A noter que le taux des unités mises en chantier et le taux de réalisation varient. Pour Benbassou, «trois projets sont réalisés à 100%. Pour le reste (30), l’état d’avancement varie de 3% à 85%, avec 12 projets réalisés à plus de 50%». «Nous avons recensé 2.176 logements achevés qui représentent 11% des logements prévisionnels de la région et 13% des logements prévisionnels à Fès», souligne-t-il. Et de poursuivre: «9 projets sont en cours d’autorisation pour la construction de 5.872 unités de plus».
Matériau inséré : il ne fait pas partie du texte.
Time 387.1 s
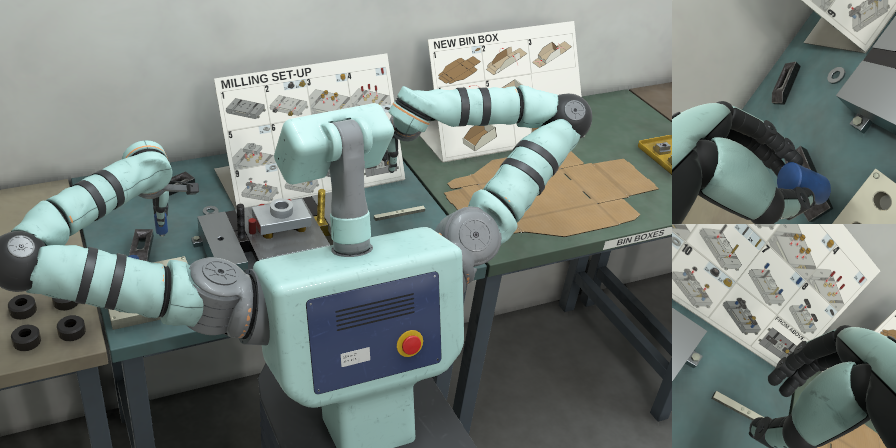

Cependant, la commercialisation des projets finalisés ou en cours de finalisation constitue un véritable frein pour les promoteurs. Selon l’inspecteur de l’habitat, «la difficulté de la commercialisation est liée à la faible capacité de financement des ménages désireux d’acquérir un logement social». En effet, l’accès des  ménages au financement bancaire du logement auprès des banques dans le cadre du Fogarim pose problème notamment à cause de l’apport initial exigé par les banques (30%). Ce qui est en contradiction avec la convention signée par les banques. En outre, le taux d’intérêt moyen pratiqué par les banques en 2012 a été de 6,1% et la durée de prêt moyenne en 2012 est de 15 ans. L’autre contrainte concerne la réalisation des équipements socio-collectifs et l’accompagnement au niveau des projets en cours de réalisation qui se font toujours attendre. Enfin, face à la complexité  dans les procédures et les circuits d’autorisation des projets, certains promoteurs s’orientent vers l’annulation du projet ou la réduction du nombre de logements à construire et la transformation d’une partie de leurs programmes en lotissement. Face à cette situation, un comité de suivi vient d’être instauré sous la tutelle du wali. Ce comité appelle les promoteurs à réaliser les équipements contenus dans leurs projets. Il devrait entre autres simplifier les circuits et les procédures d’instruction des projets en instituant de véritables guichets uniques.